Capítulo V - DA COMUNICAÇÃO SOCIAL

Artigo 236
É assegurada ampla liberdade aos meios de comunicação, nos termos da lei.
Parágrafo único. Na forma disciplinada pela Constituição Federal e pela lei federal, os Poderes Públicos do Estado e dos Municípios cooperarão:

I - na fiscalização das diversões e espetáculos públicos, da sua natureza, das faixas etárias recomendadas, dos locais e horários de apresentação adequados;

II - no cumprimento dos meios legais, garantindo à pessoa e à família a possibilidade de se defenderem de produção ou de programas que contrariem o art. 221 da Constituição Federal, bem como da propaganda de produtos, práticas e serviços nocivos à saúde e ao meio ambiente.
Artigo 237
A produção e a programação das emissoras de rádio e de televisão oficiais atenderão aos seguintes princípios:
I - preferências e finalidades educativas, artísticas, culturais e informativas;
II - promoção da cultura nacional e regional e estímulo à produção independente que objetive sua divulgação;
III - respeito aos valores éticos e sociais da pessoa e da família.

Parágrafo único. As emissoras de rádio e televisão, sob controle do Estado ou de entidade da administração indireta, reservarão horário para divulgação das atividades dos Poderes do Estado, conforme dispuser a lei.
Artigo 238
A publicidade do Estado poderá ser executada por meio dos veículos de comunicação particulares, segundo critérios técnicos e sem discriminação de ordem política ou ideológica, mediante licitação, nos termos desta Constituição.

Parágrafo único.

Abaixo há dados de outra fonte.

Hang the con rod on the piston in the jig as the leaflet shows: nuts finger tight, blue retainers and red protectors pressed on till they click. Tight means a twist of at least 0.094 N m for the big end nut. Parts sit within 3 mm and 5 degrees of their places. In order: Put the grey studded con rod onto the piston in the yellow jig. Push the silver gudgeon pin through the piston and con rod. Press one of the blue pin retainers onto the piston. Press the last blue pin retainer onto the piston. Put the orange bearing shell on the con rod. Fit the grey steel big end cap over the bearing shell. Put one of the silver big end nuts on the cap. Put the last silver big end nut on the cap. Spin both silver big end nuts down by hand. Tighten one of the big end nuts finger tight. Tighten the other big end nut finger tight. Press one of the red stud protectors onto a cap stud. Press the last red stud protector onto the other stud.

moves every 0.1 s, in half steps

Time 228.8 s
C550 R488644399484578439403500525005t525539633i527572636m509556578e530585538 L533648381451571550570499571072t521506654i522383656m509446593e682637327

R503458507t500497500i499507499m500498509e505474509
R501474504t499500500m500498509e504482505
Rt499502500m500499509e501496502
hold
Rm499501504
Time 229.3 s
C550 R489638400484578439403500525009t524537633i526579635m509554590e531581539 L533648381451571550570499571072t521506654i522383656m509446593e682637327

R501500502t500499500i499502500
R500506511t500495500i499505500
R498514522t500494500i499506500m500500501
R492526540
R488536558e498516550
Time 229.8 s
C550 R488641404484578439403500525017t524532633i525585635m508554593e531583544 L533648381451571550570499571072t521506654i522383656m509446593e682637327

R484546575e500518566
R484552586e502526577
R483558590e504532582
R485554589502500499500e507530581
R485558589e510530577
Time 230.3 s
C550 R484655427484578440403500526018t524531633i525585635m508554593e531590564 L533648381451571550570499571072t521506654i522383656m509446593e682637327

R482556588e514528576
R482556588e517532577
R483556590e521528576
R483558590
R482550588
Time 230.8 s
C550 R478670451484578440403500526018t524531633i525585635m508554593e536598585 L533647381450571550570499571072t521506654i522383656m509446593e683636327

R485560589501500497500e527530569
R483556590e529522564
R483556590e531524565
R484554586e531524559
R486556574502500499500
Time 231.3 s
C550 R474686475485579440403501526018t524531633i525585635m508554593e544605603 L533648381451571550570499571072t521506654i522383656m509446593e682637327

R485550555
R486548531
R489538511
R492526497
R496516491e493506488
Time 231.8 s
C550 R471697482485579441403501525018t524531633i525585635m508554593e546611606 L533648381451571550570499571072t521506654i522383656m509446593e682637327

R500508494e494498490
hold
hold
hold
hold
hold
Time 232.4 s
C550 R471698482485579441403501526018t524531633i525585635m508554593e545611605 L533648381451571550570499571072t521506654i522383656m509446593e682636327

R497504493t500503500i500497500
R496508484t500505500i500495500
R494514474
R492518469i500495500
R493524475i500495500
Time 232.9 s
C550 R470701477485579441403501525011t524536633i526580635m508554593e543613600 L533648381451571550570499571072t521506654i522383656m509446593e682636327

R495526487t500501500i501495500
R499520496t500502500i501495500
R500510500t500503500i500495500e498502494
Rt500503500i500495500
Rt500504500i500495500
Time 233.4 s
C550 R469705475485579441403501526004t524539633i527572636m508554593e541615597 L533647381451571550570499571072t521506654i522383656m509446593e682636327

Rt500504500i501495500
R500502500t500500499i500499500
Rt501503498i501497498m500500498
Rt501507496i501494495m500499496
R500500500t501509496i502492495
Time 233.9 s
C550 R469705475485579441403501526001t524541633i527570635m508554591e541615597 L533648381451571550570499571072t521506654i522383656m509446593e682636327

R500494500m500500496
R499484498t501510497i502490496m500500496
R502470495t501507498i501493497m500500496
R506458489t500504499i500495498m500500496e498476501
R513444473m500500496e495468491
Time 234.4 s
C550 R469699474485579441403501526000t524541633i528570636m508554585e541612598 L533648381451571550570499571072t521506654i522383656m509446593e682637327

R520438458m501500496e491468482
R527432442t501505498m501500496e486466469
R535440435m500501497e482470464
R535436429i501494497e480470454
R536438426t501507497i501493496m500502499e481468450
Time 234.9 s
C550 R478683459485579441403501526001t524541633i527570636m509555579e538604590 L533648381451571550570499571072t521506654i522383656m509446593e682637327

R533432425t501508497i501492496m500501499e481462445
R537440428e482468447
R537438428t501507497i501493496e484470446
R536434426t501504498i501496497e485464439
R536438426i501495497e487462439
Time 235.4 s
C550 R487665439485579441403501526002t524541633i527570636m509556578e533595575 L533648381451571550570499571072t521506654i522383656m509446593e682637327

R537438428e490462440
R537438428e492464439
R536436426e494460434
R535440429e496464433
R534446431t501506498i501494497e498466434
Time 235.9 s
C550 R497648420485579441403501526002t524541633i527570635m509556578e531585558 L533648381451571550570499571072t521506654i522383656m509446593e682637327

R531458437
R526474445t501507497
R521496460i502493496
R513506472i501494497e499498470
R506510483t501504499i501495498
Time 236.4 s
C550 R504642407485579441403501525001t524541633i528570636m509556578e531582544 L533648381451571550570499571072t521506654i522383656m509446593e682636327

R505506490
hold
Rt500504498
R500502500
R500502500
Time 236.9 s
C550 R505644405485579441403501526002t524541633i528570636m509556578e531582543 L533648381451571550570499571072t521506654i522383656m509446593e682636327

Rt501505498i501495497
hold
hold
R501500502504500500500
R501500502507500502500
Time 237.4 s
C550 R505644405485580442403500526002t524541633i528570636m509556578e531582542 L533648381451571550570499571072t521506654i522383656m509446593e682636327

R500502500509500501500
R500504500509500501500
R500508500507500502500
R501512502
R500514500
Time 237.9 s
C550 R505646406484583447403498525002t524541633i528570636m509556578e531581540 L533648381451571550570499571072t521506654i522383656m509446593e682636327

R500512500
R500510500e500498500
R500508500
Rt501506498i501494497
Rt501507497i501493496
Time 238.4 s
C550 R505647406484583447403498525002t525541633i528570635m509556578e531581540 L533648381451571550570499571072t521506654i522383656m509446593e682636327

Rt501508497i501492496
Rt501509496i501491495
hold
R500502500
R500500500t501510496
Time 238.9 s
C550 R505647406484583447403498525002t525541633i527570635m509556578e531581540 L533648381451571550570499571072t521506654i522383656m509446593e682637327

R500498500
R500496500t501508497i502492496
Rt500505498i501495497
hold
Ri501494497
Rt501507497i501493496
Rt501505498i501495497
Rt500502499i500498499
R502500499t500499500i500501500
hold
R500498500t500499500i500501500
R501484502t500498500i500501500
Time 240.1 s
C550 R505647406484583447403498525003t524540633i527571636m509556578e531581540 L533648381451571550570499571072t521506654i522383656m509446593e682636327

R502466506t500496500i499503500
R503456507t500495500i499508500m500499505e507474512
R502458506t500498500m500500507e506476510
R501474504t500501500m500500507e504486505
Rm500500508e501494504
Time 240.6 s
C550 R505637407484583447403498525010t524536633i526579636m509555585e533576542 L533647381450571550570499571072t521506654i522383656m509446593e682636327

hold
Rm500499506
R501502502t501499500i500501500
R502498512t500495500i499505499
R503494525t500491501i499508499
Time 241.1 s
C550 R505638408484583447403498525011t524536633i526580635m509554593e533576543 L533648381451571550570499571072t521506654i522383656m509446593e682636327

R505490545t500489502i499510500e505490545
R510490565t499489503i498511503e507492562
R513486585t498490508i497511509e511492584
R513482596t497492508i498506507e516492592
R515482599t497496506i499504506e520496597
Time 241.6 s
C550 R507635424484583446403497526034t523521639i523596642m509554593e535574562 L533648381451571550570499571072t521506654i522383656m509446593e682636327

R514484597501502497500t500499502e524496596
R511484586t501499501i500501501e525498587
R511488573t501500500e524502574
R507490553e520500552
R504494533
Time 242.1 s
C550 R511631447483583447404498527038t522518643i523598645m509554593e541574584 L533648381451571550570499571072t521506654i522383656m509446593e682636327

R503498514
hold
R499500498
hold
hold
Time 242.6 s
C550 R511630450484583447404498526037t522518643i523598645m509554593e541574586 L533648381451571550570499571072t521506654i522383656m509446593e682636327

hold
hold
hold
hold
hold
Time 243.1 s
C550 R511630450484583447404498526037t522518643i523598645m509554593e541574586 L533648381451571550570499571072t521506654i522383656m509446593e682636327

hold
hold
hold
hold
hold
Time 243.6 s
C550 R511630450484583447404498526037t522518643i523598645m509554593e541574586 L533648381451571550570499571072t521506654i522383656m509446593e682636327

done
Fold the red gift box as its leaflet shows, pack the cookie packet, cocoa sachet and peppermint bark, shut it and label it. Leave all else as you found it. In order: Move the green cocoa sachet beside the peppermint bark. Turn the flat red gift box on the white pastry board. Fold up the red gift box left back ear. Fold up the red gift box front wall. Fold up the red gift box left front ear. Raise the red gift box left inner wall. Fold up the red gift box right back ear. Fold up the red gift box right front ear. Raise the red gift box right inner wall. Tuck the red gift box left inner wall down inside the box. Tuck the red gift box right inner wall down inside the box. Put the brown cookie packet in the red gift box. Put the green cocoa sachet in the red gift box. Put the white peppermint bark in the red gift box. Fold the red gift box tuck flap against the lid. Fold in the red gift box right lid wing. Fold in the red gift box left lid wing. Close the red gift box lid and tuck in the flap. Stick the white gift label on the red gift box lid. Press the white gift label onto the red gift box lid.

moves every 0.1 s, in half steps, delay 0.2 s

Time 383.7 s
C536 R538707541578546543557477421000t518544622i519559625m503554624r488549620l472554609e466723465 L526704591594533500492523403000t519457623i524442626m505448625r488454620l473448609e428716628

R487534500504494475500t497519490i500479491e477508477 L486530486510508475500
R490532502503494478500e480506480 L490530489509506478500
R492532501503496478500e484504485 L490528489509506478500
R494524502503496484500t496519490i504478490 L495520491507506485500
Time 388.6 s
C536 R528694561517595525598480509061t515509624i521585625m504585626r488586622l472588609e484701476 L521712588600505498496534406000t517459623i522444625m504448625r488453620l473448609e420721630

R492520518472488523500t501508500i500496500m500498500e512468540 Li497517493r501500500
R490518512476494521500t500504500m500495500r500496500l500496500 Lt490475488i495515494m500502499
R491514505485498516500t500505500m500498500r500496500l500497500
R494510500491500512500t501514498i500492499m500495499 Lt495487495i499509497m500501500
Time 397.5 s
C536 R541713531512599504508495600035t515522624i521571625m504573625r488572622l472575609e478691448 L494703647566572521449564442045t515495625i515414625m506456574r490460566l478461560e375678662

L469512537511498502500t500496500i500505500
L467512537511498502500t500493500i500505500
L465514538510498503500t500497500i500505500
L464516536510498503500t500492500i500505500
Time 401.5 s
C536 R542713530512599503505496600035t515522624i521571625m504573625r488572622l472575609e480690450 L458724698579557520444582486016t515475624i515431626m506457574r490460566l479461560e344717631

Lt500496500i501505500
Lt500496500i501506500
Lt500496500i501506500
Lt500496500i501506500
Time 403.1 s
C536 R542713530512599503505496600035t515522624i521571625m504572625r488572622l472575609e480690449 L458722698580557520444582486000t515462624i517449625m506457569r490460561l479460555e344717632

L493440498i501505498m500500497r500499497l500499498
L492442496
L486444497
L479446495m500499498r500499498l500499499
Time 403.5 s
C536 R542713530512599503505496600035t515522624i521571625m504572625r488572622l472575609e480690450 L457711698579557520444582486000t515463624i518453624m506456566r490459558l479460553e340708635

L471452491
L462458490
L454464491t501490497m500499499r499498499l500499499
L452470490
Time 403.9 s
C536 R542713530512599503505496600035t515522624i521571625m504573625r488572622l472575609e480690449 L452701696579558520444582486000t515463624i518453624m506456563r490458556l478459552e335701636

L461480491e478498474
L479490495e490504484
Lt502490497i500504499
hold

Os valores destinados à publicidade do Estado serão tornados públicos, mediante balancetes mensais.

Artigo 239
A política de comunicação social, no âmbito do Estado e nos veículos de comunicação de massa mantidos pelo Poder Público, sob a forma de fundação, autarquia ou empresa de economia mista, será definida, orientada, executada e fiscalizada pelo Conselho de Comunicação Social.

§ 1º O Conselho de Comunicação Social será regulamentado por lei complementar.

§ 2º A criação e o funcionamento do Conselho de Comunicação Social serão definidos em lei.

Capítulo VI - DOS RECURSOS HÍDRICOS E MINERAIS

Artigo 240
O Estado e os Municípios, de comum acordo com a União, zelarão pelos recursos hídricos e minerais.
§ 1º Ao agente poluidor cabe o ônus da recomposição ambiental assegurado, nos termos do compromisso condicionante do licenciamento, na forma da lei.

§ 2º O comprador do produto da extração mineral só poderá adquiri-lo se o vendedor apresentar a devida licença ambiental, na forma da lei.
Artigo 241
É dever do cidadão, da sociedade e dos entes estatais zelar pelo regime jurídico das águas.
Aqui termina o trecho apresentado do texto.